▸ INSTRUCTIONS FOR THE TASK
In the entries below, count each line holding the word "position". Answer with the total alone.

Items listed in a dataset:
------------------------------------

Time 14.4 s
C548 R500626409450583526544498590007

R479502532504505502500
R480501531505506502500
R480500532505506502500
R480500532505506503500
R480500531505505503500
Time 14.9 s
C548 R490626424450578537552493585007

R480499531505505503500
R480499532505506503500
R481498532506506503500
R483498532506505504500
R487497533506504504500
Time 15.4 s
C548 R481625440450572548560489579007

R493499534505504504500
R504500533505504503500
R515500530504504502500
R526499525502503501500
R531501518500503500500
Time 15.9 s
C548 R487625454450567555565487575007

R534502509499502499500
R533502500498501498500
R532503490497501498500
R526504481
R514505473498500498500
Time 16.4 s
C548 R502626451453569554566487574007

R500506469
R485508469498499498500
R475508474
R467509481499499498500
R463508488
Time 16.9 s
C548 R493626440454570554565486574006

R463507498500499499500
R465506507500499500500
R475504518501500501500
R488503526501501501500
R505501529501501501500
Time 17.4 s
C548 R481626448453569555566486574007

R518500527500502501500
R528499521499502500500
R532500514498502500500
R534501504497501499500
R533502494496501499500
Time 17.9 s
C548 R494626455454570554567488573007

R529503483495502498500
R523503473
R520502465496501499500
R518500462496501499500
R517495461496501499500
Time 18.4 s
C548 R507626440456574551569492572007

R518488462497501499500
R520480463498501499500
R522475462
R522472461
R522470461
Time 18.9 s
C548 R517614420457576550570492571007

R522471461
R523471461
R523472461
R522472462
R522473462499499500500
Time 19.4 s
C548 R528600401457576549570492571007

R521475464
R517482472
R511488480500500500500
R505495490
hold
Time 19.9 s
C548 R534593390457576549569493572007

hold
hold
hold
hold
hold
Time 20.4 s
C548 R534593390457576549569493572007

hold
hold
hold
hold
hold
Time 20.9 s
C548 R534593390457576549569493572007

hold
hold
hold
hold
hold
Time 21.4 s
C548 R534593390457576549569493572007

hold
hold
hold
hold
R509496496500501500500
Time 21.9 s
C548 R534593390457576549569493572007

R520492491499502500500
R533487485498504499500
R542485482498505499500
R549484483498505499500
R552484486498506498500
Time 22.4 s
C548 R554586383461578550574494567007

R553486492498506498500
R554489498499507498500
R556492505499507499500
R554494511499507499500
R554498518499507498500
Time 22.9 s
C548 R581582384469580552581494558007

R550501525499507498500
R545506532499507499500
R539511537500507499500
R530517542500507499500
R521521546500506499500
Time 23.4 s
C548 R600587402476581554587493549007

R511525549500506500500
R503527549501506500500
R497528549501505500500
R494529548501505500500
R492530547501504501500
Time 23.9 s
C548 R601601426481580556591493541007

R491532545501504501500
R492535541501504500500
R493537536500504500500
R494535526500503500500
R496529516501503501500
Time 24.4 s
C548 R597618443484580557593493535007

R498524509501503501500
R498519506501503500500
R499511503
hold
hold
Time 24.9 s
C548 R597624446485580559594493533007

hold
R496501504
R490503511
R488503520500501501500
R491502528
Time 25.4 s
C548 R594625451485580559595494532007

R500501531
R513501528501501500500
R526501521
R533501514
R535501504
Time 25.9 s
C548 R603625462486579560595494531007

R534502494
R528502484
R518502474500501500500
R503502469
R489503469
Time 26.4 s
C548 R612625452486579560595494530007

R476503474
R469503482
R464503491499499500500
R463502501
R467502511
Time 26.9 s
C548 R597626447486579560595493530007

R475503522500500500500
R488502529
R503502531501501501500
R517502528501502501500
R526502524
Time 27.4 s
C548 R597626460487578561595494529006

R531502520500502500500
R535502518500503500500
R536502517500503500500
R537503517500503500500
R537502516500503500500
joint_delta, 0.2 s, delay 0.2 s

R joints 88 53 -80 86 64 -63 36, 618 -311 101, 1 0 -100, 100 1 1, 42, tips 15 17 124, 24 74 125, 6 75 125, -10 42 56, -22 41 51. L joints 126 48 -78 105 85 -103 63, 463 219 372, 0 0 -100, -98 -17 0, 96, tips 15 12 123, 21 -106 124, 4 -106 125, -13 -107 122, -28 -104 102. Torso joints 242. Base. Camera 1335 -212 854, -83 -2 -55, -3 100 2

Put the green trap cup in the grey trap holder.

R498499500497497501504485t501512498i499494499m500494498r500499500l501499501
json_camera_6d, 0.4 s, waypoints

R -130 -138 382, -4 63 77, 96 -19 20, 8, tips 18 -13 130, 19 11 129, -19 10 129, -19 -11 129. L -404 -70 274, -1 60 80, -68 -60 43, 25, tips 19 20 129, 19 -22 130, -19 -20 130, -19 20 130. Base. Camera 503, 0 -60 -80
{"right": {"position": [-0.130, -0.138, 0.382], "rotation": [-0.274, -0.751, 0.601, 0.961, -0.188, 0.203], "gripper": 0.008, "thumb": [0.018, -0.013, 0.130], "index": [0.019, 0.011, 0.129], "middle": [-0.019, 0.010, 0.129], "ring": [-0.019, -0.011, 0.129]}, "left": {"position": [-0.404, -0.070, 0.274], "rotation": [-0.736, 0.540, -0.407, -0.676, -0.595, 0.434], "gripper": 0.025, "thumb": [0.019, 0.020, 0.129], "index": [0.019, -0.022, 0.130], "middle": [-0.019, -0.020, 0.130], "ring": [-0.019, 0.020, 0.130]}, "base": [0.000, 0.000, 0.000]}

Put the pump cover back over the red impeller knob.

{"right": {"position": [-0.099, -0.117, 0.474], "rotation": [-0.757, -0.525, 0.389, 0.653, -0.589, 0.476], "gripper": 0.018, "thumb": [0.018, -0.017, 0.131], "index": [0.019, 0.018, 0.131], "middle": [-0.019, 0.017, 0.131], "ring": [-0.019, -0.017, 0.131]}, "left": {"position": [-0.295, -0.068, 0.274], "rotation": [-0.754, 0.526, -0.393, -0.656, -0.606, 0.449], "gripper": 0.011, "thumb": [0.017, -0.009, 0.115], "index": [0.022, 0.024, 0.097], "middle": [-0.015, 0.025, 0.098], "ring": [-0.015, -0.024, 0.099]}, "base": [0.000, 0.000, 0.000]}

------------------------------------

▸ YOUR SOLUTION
2